The colours of the final products were markedly different from those of the fresh specimens. All the plastinated specimens lost the pink look of the fresh specimens and this was due to the loss of blood from the specimens through diffusion into the surrounding medium during fixation, and dehydration. It is important to keep the fixation period as short as possible in order to preserve as much as possible the natural colour of the specimen (Henry et al, 1997; Bickley et al, 1990). For this study fixation was for 16 days at room temperature.

This study statistically confirms the report by (Ilieski et al, 2005) that many researches had deduced that the shrinkage of specimens occurs during dehydration and impregnation. In this project dehydration was done at -4°C but according to (Weiglein, 2005) complete dehydration must be done at -20°C to avoid shrinkage. Forced impregnation is the most important stage of the entire process and must take place for as long as possible. This can be achieved if the silicone polymer has a low viscosity (Bickley et al, 1990). Fast impregnation causes shrinkage mainly in thick specimens because the polymer cannot be forced into the cells as fast as the acetone leaves them.

The main equipments used for the plastination are plastic containers for fixating, dehydrating, and impregnating the specimens in; a deep freezer for providing a low temperature for the fixative, dehydrating, and impregnating agents; a UV bulb for curing the impregnated specimen; and a Rotary Vane Vacuum Pump (Type RE 5) and flexible rubber tubing. All the chemicals used in this study were obtained locally in Accra, Ghana.

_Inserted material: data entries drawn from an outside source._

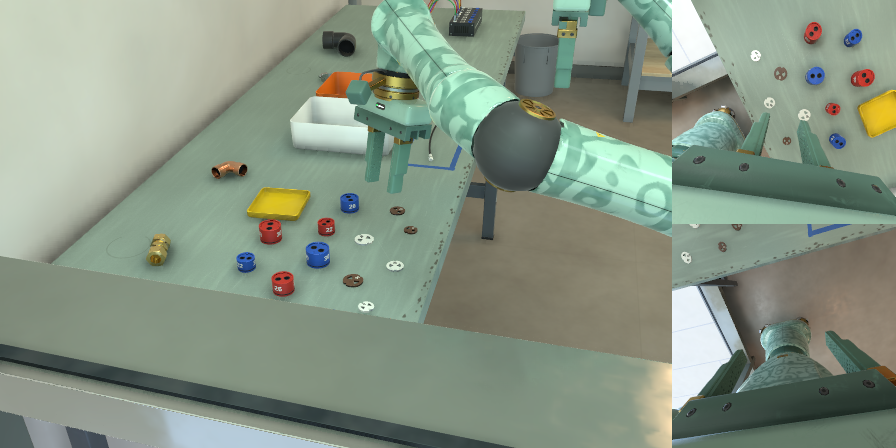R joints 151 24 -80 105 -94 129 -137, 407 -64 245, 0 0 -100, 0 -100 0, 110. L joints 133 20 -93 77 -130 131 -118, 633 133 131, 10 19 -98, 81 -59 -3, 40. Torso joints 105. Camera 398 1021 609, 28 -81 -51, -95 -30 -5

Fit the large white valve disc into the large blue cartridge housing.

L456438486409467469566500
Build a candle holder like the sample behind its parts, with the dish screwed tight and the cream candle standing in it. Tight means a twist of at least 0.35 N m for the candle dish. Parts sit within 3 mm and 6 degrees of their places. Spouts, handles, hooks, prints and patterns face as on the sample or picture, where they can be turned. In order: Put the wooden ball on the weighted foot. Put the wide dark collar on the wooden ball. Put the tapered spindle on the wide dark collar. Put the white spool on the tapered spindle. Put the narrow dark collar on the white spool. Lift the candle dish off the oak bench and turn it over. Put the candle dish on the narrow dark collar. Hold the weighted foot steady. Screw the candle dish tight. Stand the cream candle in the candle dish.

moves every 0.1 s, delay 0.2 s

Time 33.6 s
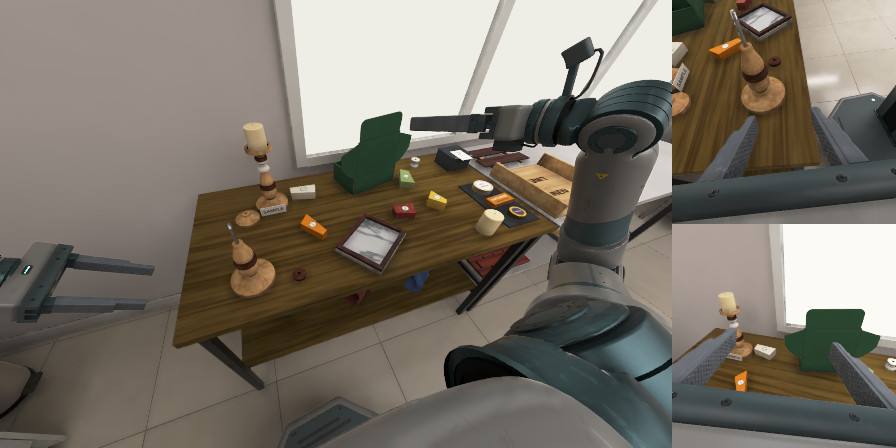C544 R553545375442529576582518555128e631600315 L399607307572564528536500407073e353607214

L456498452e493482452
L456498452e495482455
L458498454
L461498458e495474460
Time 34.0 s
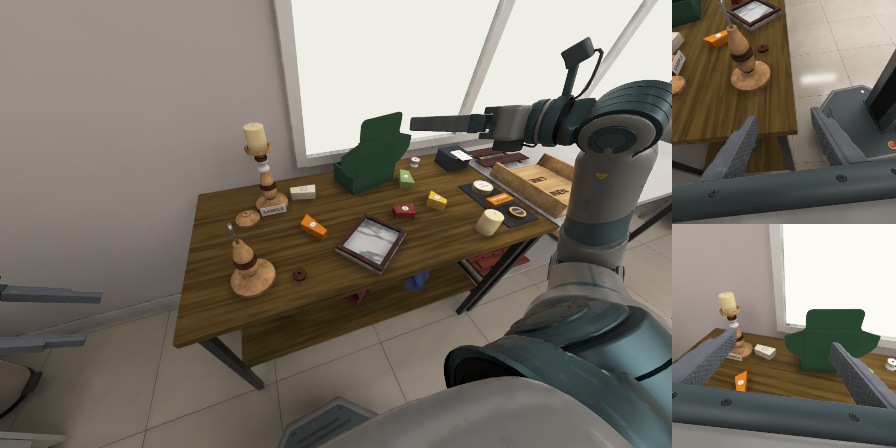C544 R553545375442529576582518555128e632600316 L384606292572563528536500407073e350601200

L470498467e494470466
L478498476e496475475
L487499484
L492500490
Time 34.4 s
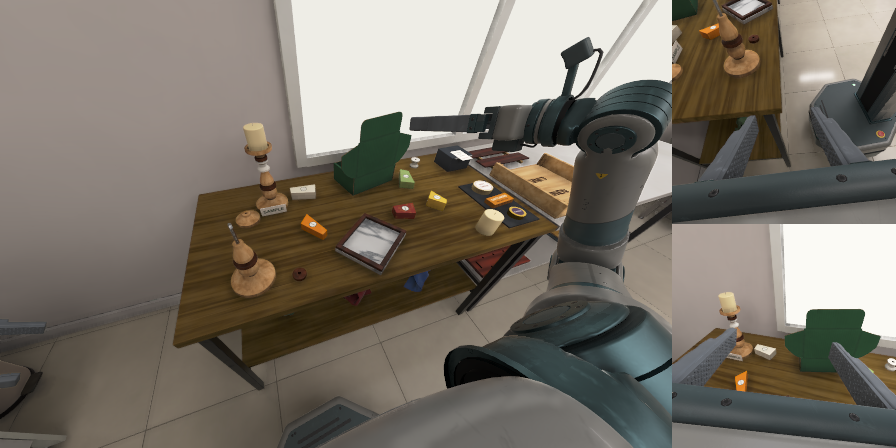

Large amounts of acetone were used in this project for dehydration. Dealing with the used acetone solution was a problem. In order to protect the environment and reduce operation cost, it is recommended that the acetone be recovered for use in the laboratories.

4. Conclusion

The plastinated specimens with the exception of the lungs are satisfactory for use as teaching aids. The study shows that locally available materials and appropriate technology in Ghana can be used to prepare plastinated specimens for use as teaching aids. The results are encouraging especially this being the first known reported experiments on plastination in Ghana. The plastinates would be used as teaching aids at the Department of Science Laboratory Technology of Accra Polytechnic, Ghana.

Acknowledgments

This study is being supported by a research budgetary allocation from Accra Polytechnic, Ghana to the Department of Science Laboratory Technology of Accra Polytechnic.